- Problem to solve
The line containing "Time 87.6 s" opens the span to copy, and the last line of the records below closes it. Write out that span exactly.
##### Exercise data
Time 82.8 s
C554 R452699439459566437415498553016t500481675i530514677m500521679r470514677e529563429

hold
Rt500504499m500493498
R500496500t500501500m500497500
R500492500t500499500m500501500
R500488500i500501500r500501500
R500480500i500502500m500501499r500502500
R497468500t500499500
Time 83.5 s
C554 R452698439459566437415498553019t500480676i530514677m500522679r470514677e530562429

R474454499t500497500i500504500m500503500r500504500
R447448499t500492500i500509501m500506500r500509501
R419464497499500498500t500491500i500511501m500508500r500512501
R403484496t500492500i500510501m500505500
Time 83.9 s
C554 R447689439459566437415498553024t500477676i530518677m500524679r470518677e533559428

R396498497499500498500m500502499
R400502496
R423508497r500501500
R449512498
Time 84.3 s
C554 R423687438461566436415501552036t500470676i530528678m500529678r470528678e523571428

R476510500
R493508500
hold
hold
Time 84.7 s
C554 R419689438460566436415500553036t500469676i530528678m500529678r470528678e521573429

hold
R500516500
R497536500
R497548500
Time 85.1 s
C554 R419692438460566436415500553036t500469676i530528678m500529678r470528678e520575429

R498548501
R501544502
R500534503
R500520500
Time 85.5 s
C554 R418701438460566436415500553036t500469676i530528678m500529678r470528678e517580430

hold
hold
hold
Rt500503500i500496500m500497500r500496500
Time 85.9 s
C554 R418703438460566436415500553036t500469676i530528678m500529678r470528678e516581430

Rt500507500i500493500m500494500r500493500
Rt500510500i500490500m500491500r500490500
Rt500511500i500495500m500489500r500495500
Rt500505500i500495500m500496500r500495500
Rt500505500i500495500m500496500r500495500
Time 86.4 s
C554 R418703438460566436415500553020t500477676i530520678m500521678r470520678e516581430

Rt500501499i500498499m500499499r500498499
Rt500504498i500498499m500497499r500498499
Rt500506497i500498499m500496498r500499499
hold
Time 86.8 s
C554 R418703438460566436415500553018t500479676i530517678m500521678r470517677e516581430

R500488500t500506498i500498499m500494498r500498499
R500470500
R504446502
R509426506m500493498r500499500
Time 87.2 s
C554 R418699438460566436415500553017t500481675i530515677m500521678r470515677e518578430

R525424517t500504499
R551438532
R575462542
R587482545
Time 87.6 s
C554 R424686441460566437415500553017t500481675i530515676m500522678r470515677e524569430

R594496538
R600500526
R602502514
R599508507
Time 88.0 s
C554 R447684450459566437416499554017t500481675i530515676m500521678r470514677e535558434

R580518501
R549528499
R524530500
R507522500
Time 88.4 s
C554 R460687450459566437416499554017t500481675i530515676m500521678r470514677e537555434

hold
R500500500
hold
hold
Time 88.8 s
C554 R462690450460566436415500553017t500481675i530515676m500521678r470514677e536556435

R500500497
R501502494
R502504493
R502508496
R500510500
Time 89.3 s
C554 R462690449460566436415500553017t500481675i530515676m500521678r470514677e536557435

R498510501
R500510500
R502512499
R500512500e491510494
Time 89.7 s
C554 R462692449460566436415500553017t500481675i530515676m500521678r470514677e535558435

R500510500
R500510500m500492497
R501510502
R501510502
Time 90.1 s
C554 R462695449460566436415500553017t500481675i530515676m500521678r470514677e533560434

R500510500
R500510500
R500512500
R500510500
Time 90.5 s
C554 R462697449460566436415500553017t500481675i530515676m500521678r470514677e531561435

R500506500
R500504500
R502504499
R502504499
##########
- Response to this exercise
Time 87.6 s
C554 R424686441460566437415500553017t500481675i530515676m500522678r470515677e524569430

R594496538
R600500526
R602502514
R599508507
Time 88.0 s
C554 R447684450459566437416499554017t500481675i530515676m500521678r470514677e535558434

R580518501
R549528499
R524530500
R507522500
Time 88.4 s
C554 R460687450459566437416499554017t500481675i530515676m500521678r470514677e537555434

hold
R500500500
hold
hold
Time 88.8 s
C554 R462690450460566436415500553017t500481675i530515676m500521678r470514677e536556435

R500500497
R501502494
R502504493
R502508496
R500510500
Time 89.3 s
C554 R462690449460566436415500553017t500481675i530515676m500521678r470514677e536557435

R498510501
R500510500
R502512499
R500512500e491510494
Time 89.7 s
C554 R462692449460566436415500553017t500481675i530515676m500521678r470514677e535558435

R500510500
R500510500m500492497
R501510502
R501510502
Time 90.1 s
C554 R462695449460566436415500553017t500481675i530515676m500521678r470514677e533560434

R500510500
R500510500
R500512500
R500510500
Time 90.5 s
C554 R462697449460566436415500553017t500481675i530515676m500521678r470514677e531561435

R500506500
R500504500
R502504499
R502504499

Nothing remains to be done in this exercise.